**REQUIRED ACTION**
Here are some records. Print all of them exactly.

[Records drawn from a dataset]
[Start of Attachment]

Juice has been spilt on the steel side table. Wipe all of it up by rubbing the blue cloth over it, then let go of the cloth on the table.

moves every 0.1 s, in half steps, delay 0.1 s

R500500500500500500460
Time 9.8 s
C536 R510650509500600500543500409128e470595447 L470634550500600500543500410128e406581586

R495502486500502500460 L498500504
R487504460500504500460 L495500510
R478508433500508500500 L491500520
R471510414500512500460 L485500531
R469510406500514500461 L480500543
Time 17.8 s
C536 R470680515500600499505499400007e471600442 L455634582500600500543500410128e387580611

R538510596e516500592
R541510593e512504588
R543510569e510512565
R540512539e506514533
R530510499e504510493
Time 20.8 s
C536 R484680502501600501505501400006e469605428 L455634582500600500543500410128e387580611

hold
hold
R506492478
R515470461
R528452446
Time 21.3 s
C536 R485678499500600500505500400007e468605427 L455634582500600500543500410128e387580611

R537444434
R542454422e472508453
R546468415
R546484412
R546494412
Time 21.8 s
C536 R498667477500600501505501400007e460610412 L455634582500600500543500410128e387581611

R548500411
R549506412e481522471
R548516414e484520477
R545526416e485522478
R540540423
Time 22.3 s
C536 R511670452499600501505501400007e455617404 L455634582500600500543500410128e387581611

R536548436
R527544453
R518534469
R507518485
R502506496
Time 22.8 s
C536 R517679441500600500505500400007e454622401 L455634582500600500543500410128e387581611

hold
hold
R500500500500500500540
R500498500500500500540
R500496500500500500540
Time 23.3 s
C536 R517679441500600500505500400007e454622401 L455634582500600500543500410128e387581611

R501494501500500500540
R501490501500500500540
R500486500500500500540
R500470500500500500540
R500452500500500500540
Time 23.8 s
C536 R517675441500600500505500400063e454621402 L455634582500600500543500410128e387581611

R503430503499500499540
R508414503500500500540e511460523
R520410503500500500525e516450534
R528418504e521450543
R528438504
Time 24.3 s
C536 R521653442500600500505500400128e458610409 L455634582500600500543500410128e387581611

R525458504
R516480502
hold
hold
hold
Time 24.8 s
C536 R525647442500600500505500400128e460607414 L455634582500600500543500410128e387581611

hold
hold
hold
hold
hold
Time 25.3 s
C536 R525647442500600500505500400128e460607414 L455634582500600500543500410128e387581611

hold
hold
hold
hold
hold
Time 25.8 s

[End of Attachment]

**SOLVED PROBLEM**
Juice has been spilt on the steel side table. Wipe all of it up by rubbing the blue cloth over it, then let go of the cloth on the table.

moves every 0.1 s, in half steps, delay 0.1 s

R500500500500500500460
Time 9.8 s
C536 R510650509500600500543500409128e470595447 L470634550500600500543500410128e406581586

R495502486500502500460 L498500504
R487504460500504500460 L495500510
R478508433500508500500 L491500520
R471510414500512500460 L485500531
R469510406500514500461 L480500543
Time 17.8 s
C536 R470680515500600499505499400007e471600442 L455634582500600500543500410128e387580611

R538510596e516500592
R541510593e512504588
R543510569e510512565
R540512539e506514533
R530510499e504510493
Time 20.8 s
C536 R484680502501600501505501400006e469605428 L455634582500600500543500410128e387580611

hold
hold
R506492478
R515470461
R528452446
Time 21.3 s
C536 R485678499500600500505500400007e468605427 L455634582500600500543500410128e387580611

R537444434
R542454422e472508453
R546468415
R546484412
R546494412
Time 21.8 s
C536 R498667477500600501505501400007e460610412 L455634582500600500543500410128e387581611

R548500411
R549506412e481522471
R548516414e484520477
R545526416e485522478
R540540423
Time 22.3 s
C536 R511670452499600501505501400007e455617404 L455634582500600500543500410128e387581611

R536548436
R527544453
R518534469
R507518485
R502506496
Time 22.8 s
C536 R517679441500600500505500400007e454622401 L455634582500600500543500410128e387581611

hold
hold
R500500500500500500540
R500498500500500500540
R500496500500500500540
Time 23.3 s
C536 R517679441500600500505500400007e454622401 L455634582500600500543500410128e387581611

R501494501500500500540
R501490501500500500540
R500486500500500500540
R500470500500500500540
R500452500500500500540
Time 23.8 s
C536 R517675441500600500505500400063e454621402 L455634582500600500543500410128e387581611

R503430503499500499540
R508414503500500500540e511460523
R520410503500500500525e516450534
R528418504e521450543
R528438504
Time 24.3 s
C536 R521653442500600500505500400128e458610409 L455634582500600500543500410128e387581611

R525458504
R516480502
hold
hold
hold
Time 24.8 s
C536 R525647442500600500505500400128e460607414 L455634582500600500543500410128e387581611

hold
hold
hold
hold
hold
Time 25.3 s
C536 R525647442500600500505500400128e460607414 L455634582500600500543500410128e387581611

hold
hold
hold
hold
hold
Time 25.8 s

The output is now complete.